TPUv5 Chips for Efficiency: Gemini leverages Google’s TPUv5 chips for training and serving, making it reportedly more efficient than previous models.
Long-Context Understanding: Gemini 1.5 Pro introduces an experimental feature for understanding long contexts, improving the model's ability to process and generate coherent outputs over extended sequences.

Integration Across Google Products: Gemini is integrated across Google's products, enhancing services like Search, Ads, Chrome, and Duet AI with its advanced AI capabilities.

Multimodal AI Benchmarks and Metrics Benchmarking

The capacity of multimodal AI models to process data from various data modalities, such as text, images, and audio, is a criterion for evaluating their performance. This evaluation is essential for determining the models' ability to manage tasks that require understanding complex inputs.

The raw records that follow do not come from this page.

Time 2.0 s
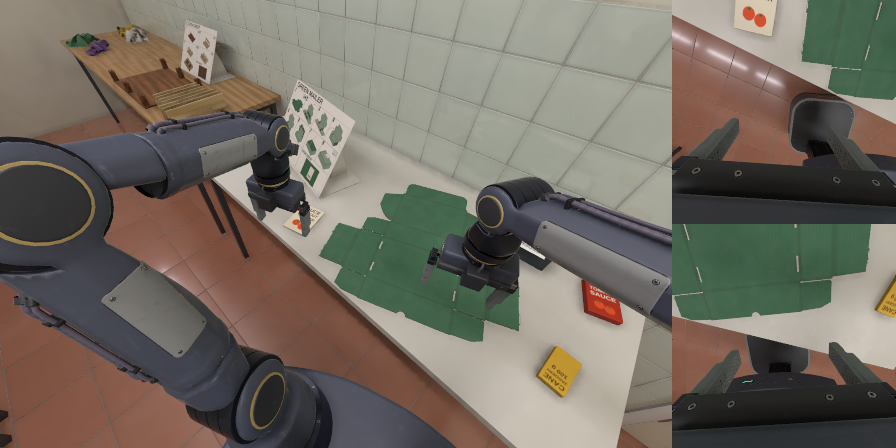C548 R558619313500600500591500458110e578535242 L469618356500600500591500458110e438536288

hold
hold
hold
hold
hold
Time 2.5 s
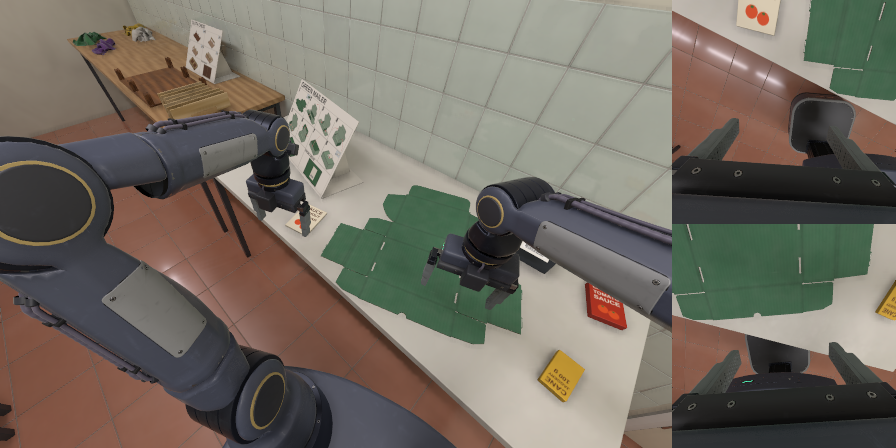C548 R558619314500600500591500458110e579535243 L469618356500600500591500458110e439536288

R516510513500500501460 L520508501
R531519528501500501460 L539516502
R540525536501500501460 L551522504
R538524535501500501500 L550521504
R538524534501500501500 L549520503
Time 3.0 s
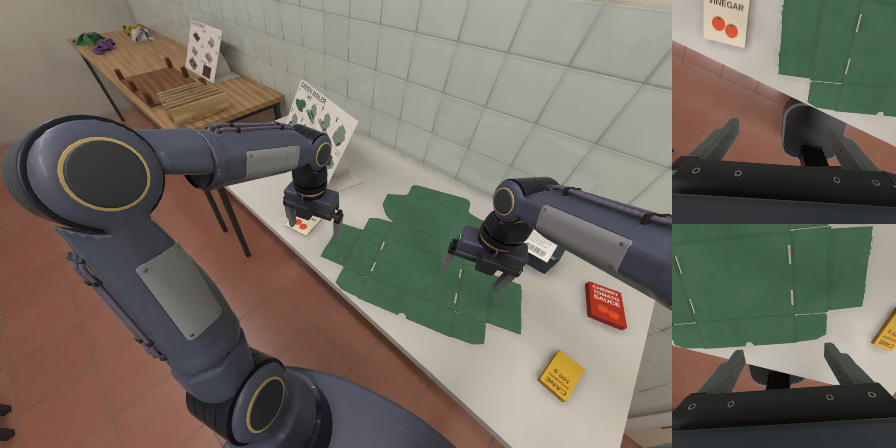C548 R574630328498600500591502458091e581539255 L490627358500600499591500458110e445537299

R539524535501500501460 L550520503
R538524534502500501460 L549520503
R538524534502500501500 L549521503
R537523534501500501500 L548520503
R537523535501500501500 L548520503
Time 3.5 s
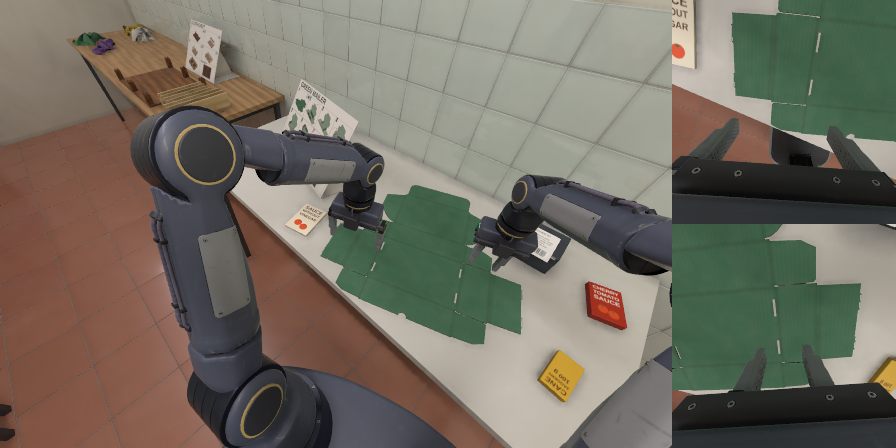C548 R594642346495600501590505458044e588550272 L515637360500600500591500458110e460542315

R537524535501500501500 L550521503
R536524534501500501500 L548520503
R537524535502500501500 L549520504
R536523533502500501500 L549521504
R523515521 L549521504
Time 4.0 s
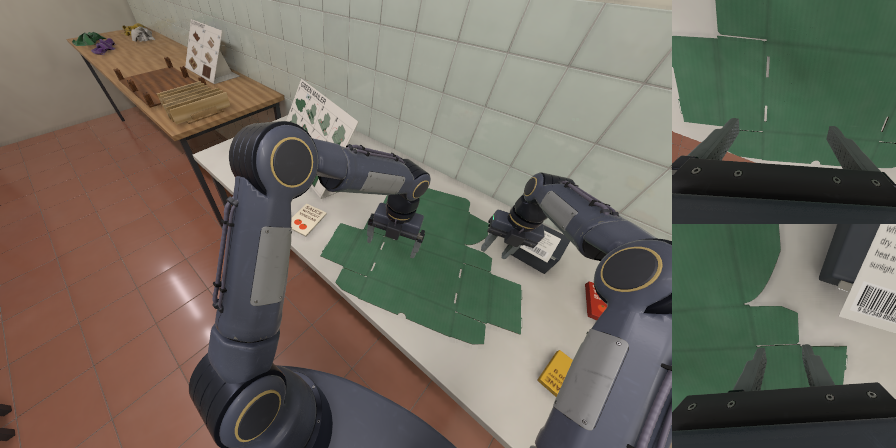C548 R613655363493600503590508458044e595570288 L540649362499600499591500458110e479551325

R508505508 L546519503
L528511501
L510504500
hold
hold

An image indicating the domains and modalities covered under MULTIBENCH benchmark , covering 15 datasets across ten modalities, over 20 prediction tasks, and six research areas such as Multimodal Sensing and Human-machine interaction. It's designed to offer benchmarks for assessing system performance over diverse domains and modalities, complexity during training and inference, and robustness to noise and missing modalities, emphasizing the necessity for adaptable and resilient systems in real-world applications. (Liang, P. P., Lyu, Y., Fan, X., Wu, Z., Cheng, Y., Wu, J., Chen, L., Wu, P., Lee, M. A., Zhu, Y., Salakhutdinov, R., & Morency, L. (2021). MultiBench: Multiscale Benchmarks for Multimodal Representation Learning. ArXiv. /abs/2107.07502)

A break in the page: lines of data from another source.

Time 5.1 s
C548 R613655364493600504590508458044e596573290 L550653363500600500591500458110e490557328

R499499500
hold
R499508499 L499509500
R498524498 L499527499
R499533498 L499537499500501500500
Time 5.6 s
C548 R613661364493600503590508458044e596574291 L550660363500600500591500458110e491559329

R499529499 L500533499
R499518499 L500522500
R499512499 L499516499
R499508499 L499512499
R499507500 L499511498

Metrics and benchmarks are tailored to reflect model performance in accuracy, robustness, and efficiency across different tasks and modalities. The key components include:

Mutual Information Divergence (MID)

MID is introduced as a comprehensive metric for evaluating multimodal generative models, especially in text-to-image generation and image captioning tasks. It uses negative Gaussian cross-mutual information based on CLIP features to evaluate the coherence between text and image modalities.

It showcases superior performance in consistency across benchmarks, sample efficiency, and resilience against the variations in the CLIP model used.

MULTIBENCH

MULTIBENCH is a vast benchmark designed to test multimodal models across various tasks, modalities, and fields. It emphasizes generalization, the complexity of training and inference, and robustness against disturbances or absent modalities. Encompassing 15 datasets, 10 modalities, 20 prediction tasks, and 6 research areas, it offers an exhaustive framework for evaluating multimodal learning.

MM-SHAP

A metric grounded on Shapley values, MM-SHAP is indifferent to performance and aims to quantify the contribution of different modalities in vision and language models. In contrast to metrics focusing on accuracy, MM-SHAP measures how different modalities affect model predictions. This helps find unimodal collapses and makes sure that multimodal systems are reliable.

MMBench

MMBench assesses the diverse capabilities of vision-language models. It includes a carefully curated dataset and introduces a CircularEval strategy. This approach utilizes ChatGPT to transform free-form predictions into predefined choices, thoroughly assessing models' prediction abilities across several dimensions.

AutoML Multimodal Benchmark

This benchmark concentrates on models that process tabular datasets containing numerical, categorical, and textual columns. Its goal is to evaluate their proficiency in merging and handling information from these disparate data types.